What happens after the outline is done?

An outline gets you a course. It does not get you finishers on its own.

The template bakes in the mechanics that hold people (one outcome, one action per lesson, a visible finish line), but the last gap is the moment a student gets stuck between lessons and quietly drifts. That used to need a human on call. Now an assistant trained on your material can answer in your voice the instant someone stalls and point them to the exact lesson that unsticks them, which is a core reason a self-running academy is built around an assistant and not just a video library. Coaches and creators who want the shape without the months of production can start from a built outline instead of a blank one on the Fayne for creators page.

The outline is where the whole thing lives or dies, and you just got the template for it.

Copy the block. Fill in the brackets. Don't start from zero.

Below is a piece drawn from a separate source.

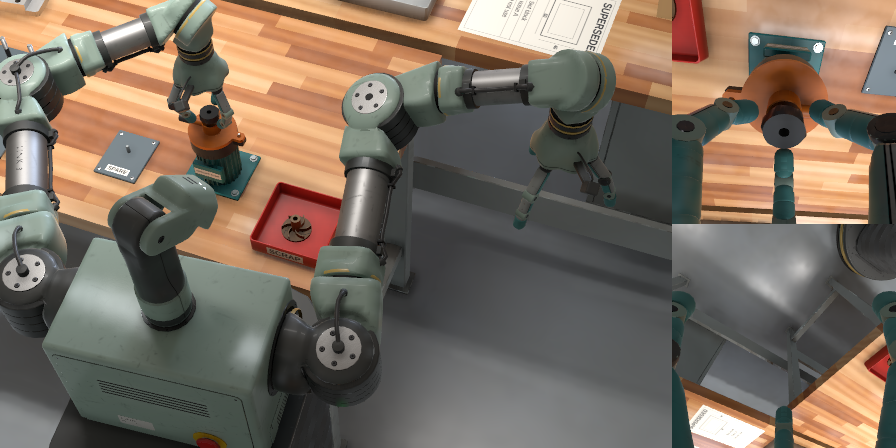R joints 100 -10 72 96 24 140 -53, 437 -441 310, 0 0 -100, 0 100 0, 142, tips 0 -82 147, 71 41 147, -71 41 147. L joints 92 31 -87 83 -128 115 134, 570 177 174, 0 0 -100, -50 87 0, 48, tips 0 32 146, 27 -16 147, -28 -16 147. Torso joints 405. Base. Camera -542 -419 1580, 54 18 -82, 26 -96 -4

Frequently asked questions

What should an online course outline include?
Four things, in this order: one outcome (the specific result a student can get by the end), three to six modules that each move them one stage closer, short lessons that each carry a single idea, and one action per lesson so the student does something instead of only watching. A finish line at the end (the artifact they walk away holding) makes the outcome concrete. Anything that does not advance the outcome is padding and comes out.
How do you structure a course outline?
Build it backward from the outcome. Write the single result first, list the steps a real person has to take to reach it, then group those steps into three to six modules named as stages, not topics. Break each module into short lessons of one idea each, and attach one small action to every lesson. The ordered list of steps is your structure. A template turns this into filling blanks instead of inventing an order from scratch.
How many modules should a course have?
Usually three to six. The number matters less than the rule: every module must be a necessary step toward the outcome. If you can remove a module and the student still reaches the result, it was padding, and padding is where people quit. Fewer, tighter modules that each mark real progress beat a long list that buries the path under everything you happen to know.
What is the difference between an outline and a curriculum?
An outline is the skeleton: the outcome, the modules, the lessons, and the action under each one. It is the map of what gets taught and in what order. A curriculum is the fuller version with the actual materials attached (scripts, slides, worksheets, assessments, timing). The outline comes first and decides the shape. The curriculum fills that shape in. Start with the outline, because a good skeleton makes the rest obvious and a bad one makes every later decision harder.